Friday, May 11, 2018

Do we need white privilege to teach about race?

Last year, in the wake of Charlottesville, I saw quite a few biological anthropologists state on social media that they would use their white privilege to expand how they address the anthropology of race and human variation. While I appreciate their commitment to using white privilege to dismantle myths about race that underlie white supremacy, this statement made me uncomfortable. If anthropologists need white privilege in order to teach white students about race, what does that mean for anthropologists of color teaching these topics? What does that mean for students of color, in a classroom curriculum that may unintentionally center the education of white students?

So I drafted a blog entry which I didn't post. I didn't quite feel comfortable posting something that critiqued senior colleagues' good intentions. But in the light of more recent discussions about the way in which anthropology pushes students of color out of the "pipeline," and recent discussion on twitter about the challenges black professors have in teaching about race, I think it's worth revisiting.

In my own experiences of teaching biological anthropology, I've used my own identity as an example of how its difficult to categorize people based on appearance. While others do similar exercises with online resources or pictures of celebrities, I think my identity can be an asset in engaging students in a personal way. On the other hand, it can also negatively affect how students perceive my expertise and effectiveness as a professor, and make it riskier for my to teach challenging topics. As a visible minority, there's limits to what I can teach and how I can teach it without risking pushback from students. I discuss race from a biocultural perspective, but avoid directly tackling the issue of white privilege, whereas white colleagues can more easily address it because they share that experience with their white students.

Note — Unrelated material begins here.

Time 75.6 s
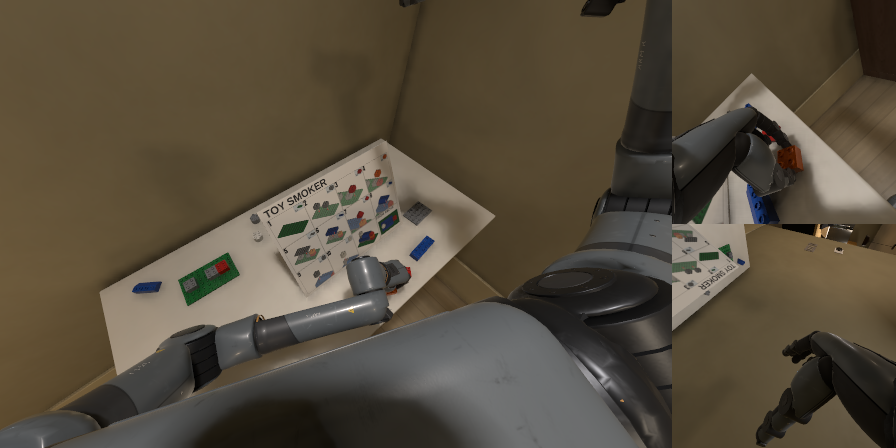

I wish colleagues would explicitly recognize that their white privilege affects both their ability to teach challenging topics and how students evaluate them--and  that this has greater implications for the inclusion and retention of minority students and faculty within anthropology. Student evaluations play a role in if contingent faculty get renewed contracts, how job candidates are evaluated, and whether tenure-track professors receive tenure. They are well-documented biases based on race and gender. Racialized minorities, particularly women of color, need to constantly assess how their teaching will be received in light of these biases. And often, "diversity" is valued in the classroom for educating white students, which may came at the expense of minority students. When educating white students is centered, I worry that it may shine an uncomfortable spotlight on students of color. I've been in situations where I was expected to share my experiences of racism to educate white colleagues, and it's incredibly uncomfortable. We need to be mindful of how, often unintentionally, these experiences alienate minority students.